Beyond the United States, sonrotoclax has already received regulatory approval in China for the treatment of relapsed or refractory mantle cell lymphoma. The therapy is also approved in China for adult patients with chronic lymphocytic leukemia (CLL) or small lymphocytic lymphoma (SLL) who have previously received at least one systemic therapy, including a BTK inhibitor.
BeOne Medicines confirmed that regulatory submissions for sonrotoclax in relapsed or refractory mantle cell lymphoma are currently under review by the European Medicines Agency and additional global health authorities.
The company is also continuing to expand the broader development program for sonrotoclax across multiple hematologic malignancies. The FDA has granted Fast Track Designation for sonrotoclax in Waldenström macroglobulinemia, a rare form of non-Hodgkin lymphoma, as well as Orphan Drug Designation for several additional blood cancers and hematologic disorders.
These include multiple myeloma, acute myeloid leukemia (AML), myelodysplastic syndrome (MDS), and Waldenström macroglobulinemia.
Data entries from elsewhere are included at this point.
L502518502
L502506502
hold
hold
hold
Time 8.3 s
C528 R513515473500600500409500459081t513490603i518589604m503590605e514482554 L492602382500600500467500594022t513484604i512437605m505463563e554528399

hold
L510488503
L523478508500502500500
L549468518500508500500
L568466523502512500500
The additional regulatory designations highlight the growing interest in evaluating BCL2 inhibition across a broad range of malignancies where dysregulated apoptosis contributes to disease progression.
In addition to monotherapy development, sonrotoclax is being evaluated in combination regimens with other targeted therapies. One important area of investigation involves combination treatment with zanubrutinib for patients with chronic lymphocytic leukemia.
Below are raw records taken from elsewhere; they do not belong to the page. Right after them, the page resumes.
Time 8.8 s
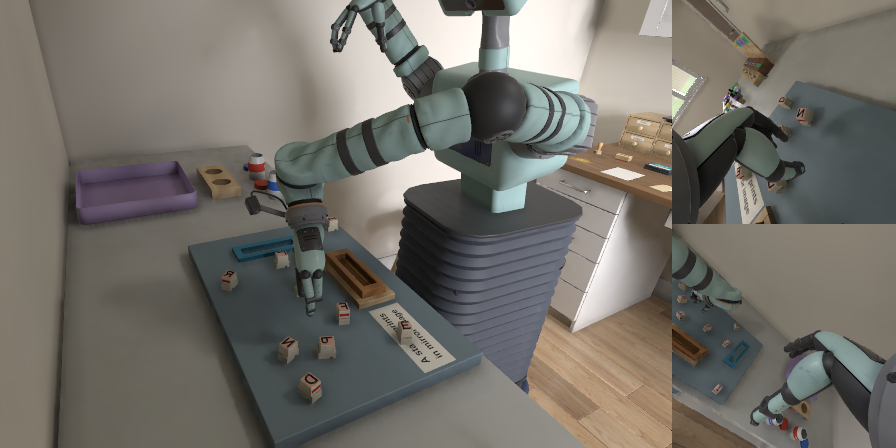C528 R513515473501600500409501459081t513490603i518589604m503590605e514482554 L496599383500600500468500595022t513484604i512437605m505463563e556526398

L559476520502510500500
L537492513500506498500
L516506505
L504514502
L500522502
Updated data from these combination studies are expected to be presented during the American Society of Clinical Oncology Annual Meeting, where researchers and clinicians will continue evaluating the therapy’s potential role across multiple hematologic cancers.
The approval of BEQALZI reflects the broader transformation occurring within oncology as targeted therapies and precision medicine approaches continue reshaping treatment strategies for blood cancers. Advances in molecular biology and cancer genetics have enabled the development of therapies aimed at specific cellular pathways involved in tumor survival and resistance mechanisms.
For patients with relapsed or refractory mantle cell lymphoma, the introduction of another targeted therapeutic option may help expand treatment sequencing strategies and provide additional opportunities for disease control after prior therapies fail.
As BeOne Medicines continues advancing the development of sonrotoclax across multiple indications, the company is positioning the therapy as a potentially important component of future treatment approaches for B-cell malignancies and other hematologic cancers characterized by abnormal BCL2 signaling pathways.
About BEQALZI™ (sonrotoclax)
BEQALZI™ (sonrotoclax) is a foundational, next-generation and potentially best-in-class B-cell lymphoma 2 (BCL2) inhibitor with a unique pharmacokinetic and pharmacodynamic profile. Preclinical and clinical studies in early drug development have shown that sonrotoclax is a highly potent and specific BCL2 inhibitor with a short half-life and no drug accumulation. Sonrotoclax has shown promising clinical activity across a range of B-cell malignancies, including chronic lymphocytic leukemia (CLL), and is in development as a monotherapy and in combination with other therapeutics, including zanubrutinib. To date, more than 2,200 patients have been enrolled across the broad sonrotoclax global development program.